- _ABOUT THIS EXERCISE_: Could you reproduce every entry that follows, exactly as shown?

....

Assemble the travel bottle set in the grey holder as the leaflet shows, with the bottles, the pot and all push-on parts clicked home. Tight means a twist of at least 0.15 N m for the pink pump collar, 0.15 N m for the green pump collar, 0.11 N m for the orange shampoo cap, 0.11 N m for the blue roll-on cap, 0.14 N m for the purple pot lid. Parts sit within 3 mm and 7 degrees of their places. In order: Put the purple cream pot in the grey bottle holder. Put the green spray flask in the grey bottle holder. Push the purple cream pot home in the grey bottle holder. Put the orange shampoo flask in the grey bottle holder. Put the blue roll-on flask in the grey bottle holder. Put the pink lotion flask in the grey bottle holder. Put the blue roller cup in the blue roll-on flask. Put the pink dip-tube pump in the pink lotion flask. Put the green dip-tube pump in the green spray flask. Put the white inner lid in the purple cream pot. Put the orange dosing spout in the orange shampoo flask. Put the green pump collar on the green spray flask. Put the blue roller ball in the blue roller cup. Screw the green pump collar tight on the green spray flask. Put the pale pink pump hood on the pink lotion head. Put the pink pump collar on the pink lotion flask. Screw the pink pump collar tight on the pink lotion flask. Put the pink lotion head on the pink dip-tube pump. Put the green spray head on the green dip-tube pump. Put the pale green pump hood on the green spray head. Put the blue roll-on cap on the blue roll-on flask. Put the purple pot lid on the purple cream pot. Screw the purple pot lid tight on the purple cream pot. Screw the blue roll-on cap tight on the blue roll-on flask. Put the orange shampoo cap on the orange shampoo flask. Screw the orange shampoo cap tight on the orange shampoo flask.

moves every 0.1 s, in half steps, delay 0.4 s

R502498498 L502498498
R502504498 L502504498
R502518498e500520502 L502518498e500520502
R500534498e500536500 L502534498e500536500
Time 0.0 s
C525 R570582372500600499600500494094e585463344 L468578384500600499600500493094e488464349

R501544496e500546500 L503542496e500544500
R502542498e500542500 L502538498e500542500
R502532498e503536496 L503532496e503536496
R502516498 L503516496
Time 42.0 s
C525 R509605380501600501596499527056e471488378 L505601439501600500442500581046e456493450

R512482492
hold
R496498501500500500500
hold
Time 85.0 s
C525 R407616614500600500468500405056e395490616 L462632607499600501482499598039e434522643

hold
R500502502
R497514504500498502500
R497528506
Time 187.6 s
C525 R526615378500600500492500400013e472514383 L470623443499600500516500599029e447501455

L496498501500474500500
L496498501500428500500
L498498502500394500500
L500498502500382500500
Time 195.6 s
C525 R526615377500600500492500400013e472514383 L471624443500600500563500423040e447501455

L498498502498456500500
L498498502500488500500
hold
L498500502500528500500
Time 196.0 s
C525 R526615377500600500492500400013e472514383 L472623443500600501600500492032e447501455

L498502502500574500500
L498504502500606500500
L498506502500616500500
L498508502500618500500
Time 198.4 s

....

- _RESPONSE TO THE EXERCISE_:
Assemble the travel bottle set in the grey holder as the leaflet shows, with the bottles, the pot and all push-on parts clicked home. Tight means a twist of at least 0.15 N m for the pink pump collar, 0.15 N m for the green pump collar, 0.11 N m for the orange shampoo cap, 0.11 N m for the blue roll-on cap, 0.14 N m for the purple pot lid. Parts sit within 3 mm and 7 degrees of their places. In order: Put the purple cream pot in the grey bottle holder. Put the green spray flask in the grey bottle holder. Push the purple cream pot home in the grey bottle holder. Put the orange shampoo flask in the grey bottle holder. Put the blue roll-on flask in the grey bottle holder. Put the pink lotion flask in the grey bottle holder. Put the blue roller cup in the blue roll-on flask. Put the pink dip-tube pump in the pink lotion flask. Put the green dip-tube pump in the green spray flask. Put the white inner lid in the purple cream pot. Put the orange dosing spout in the orange shampoo flask. Put the green pump collar on the green spray flask. Put the blue roller ball in the blue roller cup. Screw the green pump collar tight on the green spray flask. Put the pale pink pump hood on the pink lotion head. Put the pink pump collar on the pink lotion flask. Screw the pink pump collar tight on the pink lotion flask. Put the pink lotion head on the pink dip-tube pump. Put the green spray head on the green dip-tube pump. Put the pale green pump hood on the green spray head. Put the blue roll-on cap on the blue roll-on flask. Put the purple pot lid on the purple cream pot. Screw the purple pot lid tight on the purple cream pot. Screw the blue roll-on cap tight on the blue roll-on flask. Put the orange shampoo cap on the orange shampoo flask. Screw the orange shampoo cap tight on the orange shampoo flask.

moves every 0.1 s, in half steps, delay 0.4 s

R502498498 L502498498
R502504498 L502504498
R502518498e500520502 L502518498e500520502
R500534498e500536500 L502534498e500536500
Time 0.0 s
C525 R570582372500600499600500494094e585463344 L468578384500600499600500493094e488464349

R501544496e500546500 L503542496e500544500
R502542498e500542500 L502538498e500542500
R502532498e503536496 L503532496e503536496
R502516498 L503516496
Time 42.0 s
C525 R509605380501600501596499527056e471488378 L505601439501600500442500581046e456493450

R512482492
hold
R496498501500500500500
hold
Time 85.0 s
C525 R407616614500600500468500405056e395490616 L462632607499600501482499598039e434522643

hold
R500502502
R497514504500498502500
R497528506
Time 187.6 s
C525 R526615378500600500492500400013e472514383 L470623443499600500516500599029e447501455

L496498501500474500500
L496498501500428500500
L498498502500394500500
L500498502500382500500
Time 195.6 s
C525 R526615377500600500492500400013e472514383 L471624443500600500563500423040e447501455

L498498502498456500500
L498498502500488500500
hold
L498500502500528500500
Time 196.0 s
C525 R526615377500600500492500400013e472514383 L472623443500600501600500492032e447501455

L498502502500574500500
L498504502500606500500
L498506502500616500500
L498508502500618500500
Time 198.4 s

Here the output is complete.